Ahh, the Victorians, such a dichotomous group of people. They wanted to raise money for the poor but only if they didn’t have to see them; they would have spouses and children while walking down the block to have a dalliance or two (sometimes with someone of the same gender *gasp*). Many Victorians even had double lives – The Picture of Dorian Gray exemplifies this quite well. They wanted to have their cake and eat it too, but only if it was behind closed doors.

Yet, many double standards for women still exist because of this group of people. A weeping woman is a monster. So too is a fat woman, a horny woman, a woman shrieking with laughter. Women who are one or more of these things have heard, or perhaps simply intuited, that we are repugnantly excessive, that we have taken illicit liberties to live with abandon. It is the age-old problem women face, they can either be the angel or the monster, Mary or Eve, the madwoman in the attic or Jane Eyre.
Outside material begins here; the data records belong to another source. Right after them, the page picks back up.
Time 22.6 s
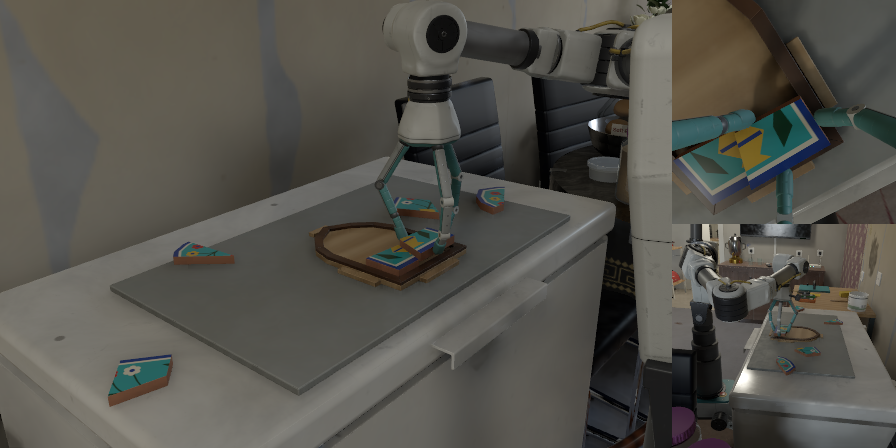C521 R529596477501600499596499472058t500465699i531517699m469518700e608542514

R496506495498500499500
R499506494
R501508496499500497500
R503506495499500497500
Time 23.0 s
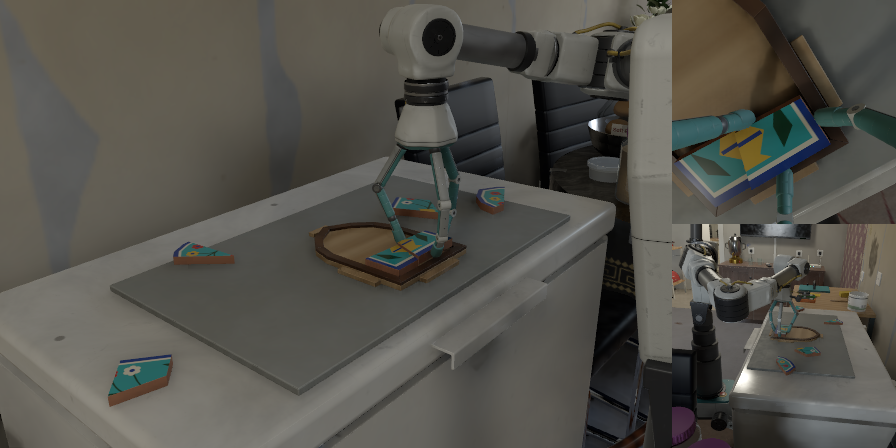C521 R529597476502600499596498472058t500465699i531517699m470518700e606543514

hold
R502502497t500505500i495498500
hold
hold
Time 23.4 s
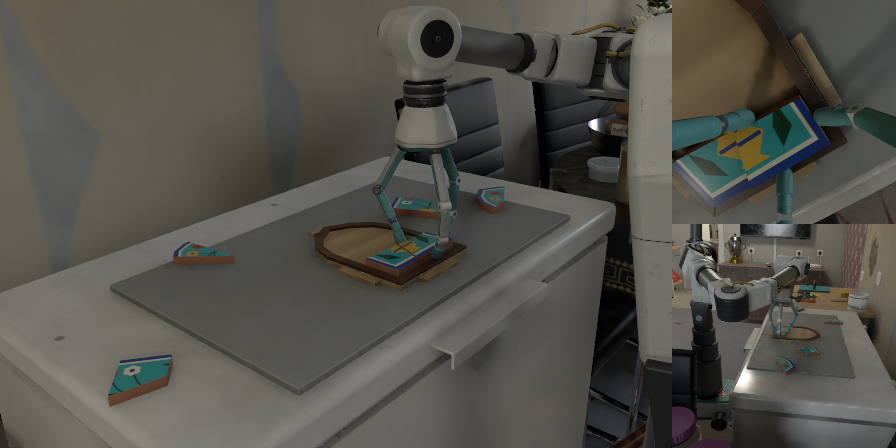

Too Much: How Victorian Constraints Still Bind Women Today is a critical cry against white, heteronormative propriety and a culture that prizes only masculine profusion. It encourages women to reconsider the beauty of their excess—emotional, physical, and spiritual—in order to wrest power from these man-made boundaries. An erstwhile Victorian scholar, Rachel Vorona Cote makes parallels between the era’s fixation on women’s “hysterical” behavior and our modern policing of the same; in the space of her writing, you’re as likely to encounter Jane Eyre and Lizzy Bennett as you are Britney Spears and Lana Del Rey. She braids cultural criticism, theory, and storytelling together in her exploration of how culture grinds away our bodies, souls, and sexualities, forcing us into smaller lives than we desire (inside flap summary).

“A fascinating exploration of how literature and pop culture have constructed (and exploded) our expectations of modern womanhood, this book is as gloriously defiant as the women it profiles.” Review by Robin Wasserman

No “Goblin Market” but Still Some Wholesome Fun!
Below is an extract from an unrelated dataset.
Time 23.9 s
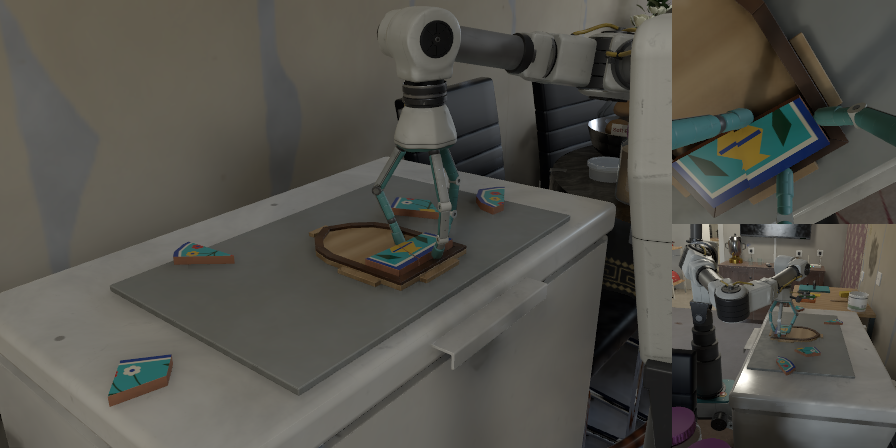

Drawing from letters, contracts, and other archival material, Linda Peterson details the careers of various women authors from the Victorian period. Some adopted the practices of their male counterparts and wrote for periodicals before producing a best-seller; others began in literary partnerships with their husbands and pursued independent careers later in life; and yet others wrote from obscure parsonages or isolated villages, hoping an acclaimed novel might spark a meteoric rise to fame. Peterson considers these women authors’ successes and failures–the critical esteem that led to financial rewards and lasting reputations, as well as the initial successes undermined by publishing trends and pressures.
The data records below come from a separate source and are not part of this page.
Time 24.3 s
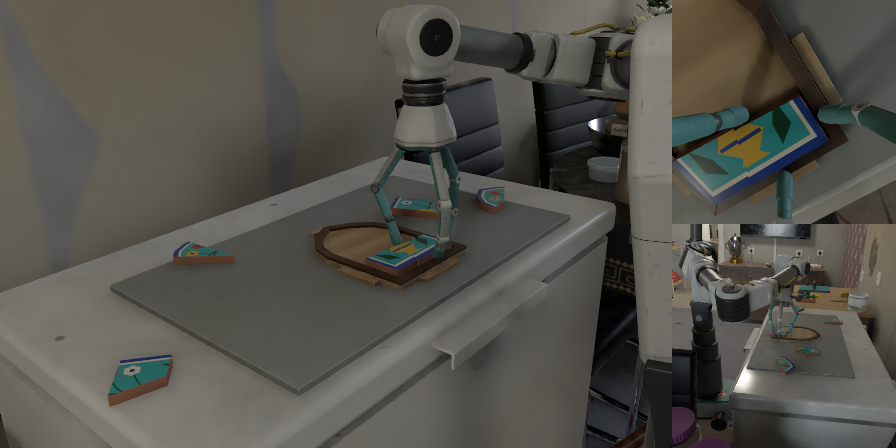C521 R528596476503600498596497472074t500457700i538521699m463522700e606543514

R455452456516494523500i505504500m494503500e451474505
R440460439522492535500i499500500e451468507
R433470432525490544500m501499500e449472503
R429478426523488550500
“For the case studies, I have chosen six women of letters whose careers reveal new possibilities for the professional woman author and whose commentaries on their literary lives reveal the obstacles they faced and the strategies by which they succeeded (partially, if not wholly). All professionally innovative, these women took different approaches to authorship — approaches determined in part by their historical moment, in part thrust upon them by the demands of the marketplace, in part adopted as expressions of highly personal values and contingencies. The case studies do not, as one of my readers noted, ’round up the usual suspects’ (though canonical figures appear frequently in this book); rather, I have focused on women whose literary innovations and public self-constructions are pivotal in the history of authorship. I alternate women whose lives were marked by professional success and literary esteem with lesser-known writers, famous in their day, uncanonical now, but nonetheless representative of important models of nineteenth-century authorship” (Peterson, 6).